どのように解釈するかは、解析者に任せられています。
主成分軸を散布図で確認
主成分分析の結果得られた固有ベクトルから、第一主成分(PC1)軸と第二主成分(PC2)軸を使って、散布図を表示してみます。
# 第一主成分軸と第二主成分軸を散布図で可視化する
pc1 = componets[0]
pc2 = componets[1]
# 散布図にテキストを描画
for x, y, label in zip(pc1, pc2, df.columns):
plt.text(x, y, label)
# 散布図をプロット
plt.scatter(pc1, pc2, alpha=0.8)
plt.xlabel('PC1')
plt.ylabel('PC2')
つづいて
固有ベクトルから、第二主成分(PC2)軸と第三主成分(PC3)軸を使って、散布図を表示してみます。
# 第二主成分軸と第三主成分軸を散布図で可視化する
pc2 = componets[1]
pc3 = componets[2]
# 散布図にテキストを描画
for x, y, label in zip(pc2, pc3, df.columns):
plt.text(x, y, label)
# 散布図をプロット
plt.scatter(pc2, pc3, alpha=0.8)
plt.xlabel('PC2')
plt.ylabel('PC3')
主成分得点を散布図で確認
主成分分析の結果得られた主成分得点から、第一主成分得点と第二主成分得点を使って、散布図を表示してみます。

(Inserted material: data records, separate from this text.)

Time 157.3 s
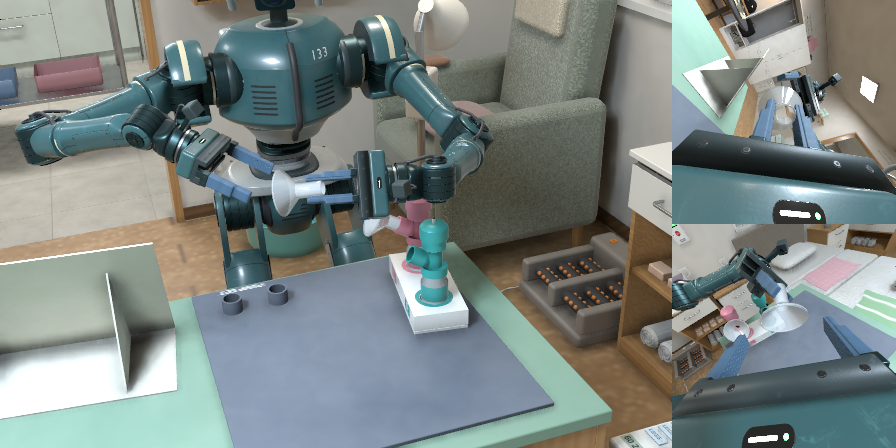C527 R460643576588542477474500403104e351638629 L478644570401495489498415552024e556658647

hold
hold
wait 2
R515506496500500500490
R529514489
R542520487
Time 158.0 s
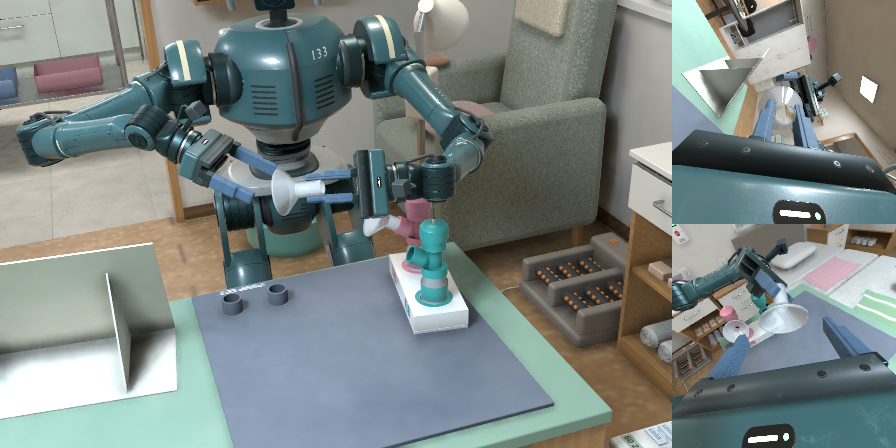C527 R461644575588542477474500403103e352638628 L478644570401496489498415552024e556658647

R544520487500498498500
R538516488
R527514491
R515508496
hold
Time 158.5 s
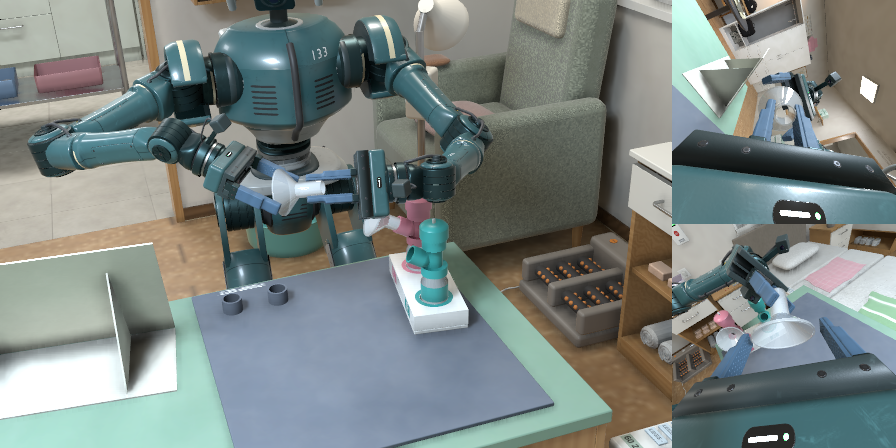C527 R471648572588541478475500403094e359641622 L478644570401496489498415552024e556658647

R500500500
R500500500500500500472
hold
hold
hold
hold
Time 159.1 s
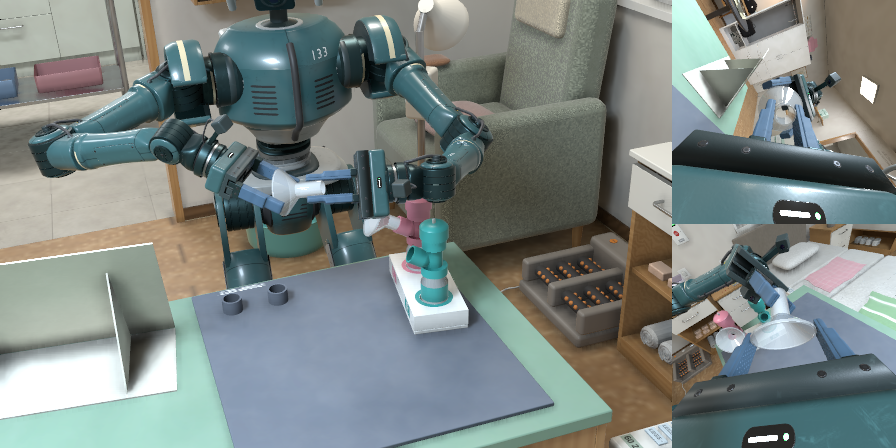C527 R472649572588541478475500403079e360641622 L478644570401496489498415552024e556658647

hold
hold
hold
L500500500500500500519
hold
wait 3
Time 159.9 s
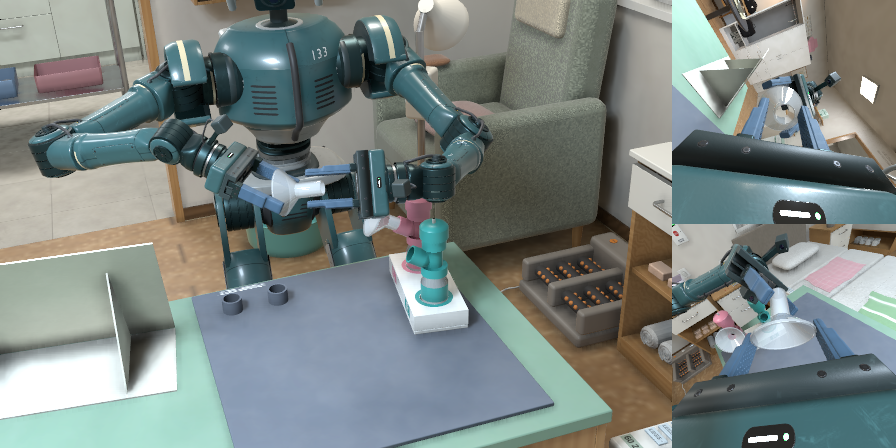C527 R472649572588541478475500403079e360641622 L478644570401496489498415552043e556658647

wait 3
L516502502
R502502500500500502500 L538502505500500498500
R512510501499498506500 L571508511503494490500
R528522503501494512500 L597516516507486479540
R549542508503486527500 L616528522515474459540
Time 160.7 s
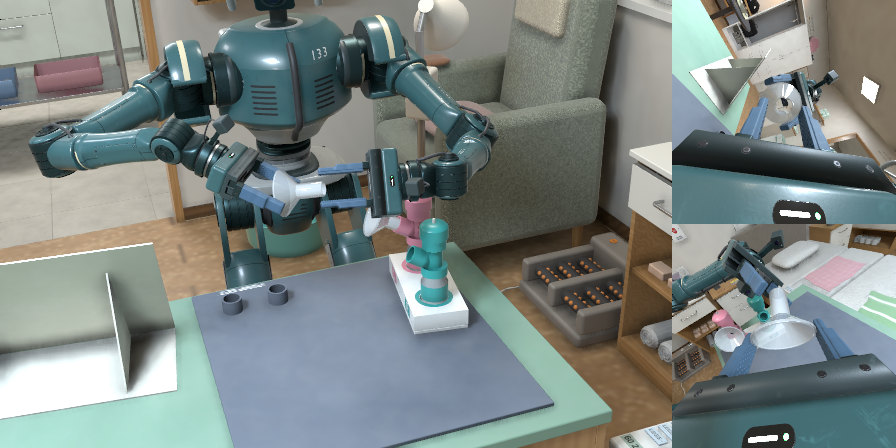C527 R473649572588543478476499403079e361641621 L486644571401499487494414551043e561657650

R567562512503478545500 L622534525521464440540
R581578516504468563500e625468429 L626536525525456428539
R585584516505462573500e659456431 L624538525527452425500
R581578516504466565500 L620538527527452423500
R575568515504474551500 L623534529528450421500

# 第一主成分得点と第二主成分得点を散布図で可視化する
pc1 = pca_result[:,0] # すべての行の0列目
pc2 = pca_result[:,1] # すべての行の1列目
no = range(len(pca_result))
# 散布図にテキストを描画
for x, y, label in zip(pc1, pc2, no):
plt.text(x, y, label)
# 散布図をプロット
plt.scatter(pc1, pc2, alpha=0.8)
plt.xlabel('PC1')
plt.ylabel('PC2')
だいたい成績は中ほどで、理系文系に差はさほどないように見えます。
成績優秀者は文系が多いでしょうか。
つづいて第二主成分得点と第三主成分得点を使って、散布図を表示してみます。
# 第二主成分得点と第三主成分得点を散布図で可視化する
pc2 = pca_result[:,1] # すべての行の2列目
pc3 = pca_result[:,2] # すべての行の3列目
no = range(len(pca_result))
# 散布図にテキストを描画
for x, y, label in zip(pc2, pc3, no):
plt.text(x, y, label)
# 散布図をプロット
plt.scatter(pc2, pc3, alpha=0.8)
plt.xlabel('PC2')
plt.ylabel('PC3')
文系は歴史系と言語系の2グループに分かれているように見えます。
以上、主成分分析について簡単にまとめてみました。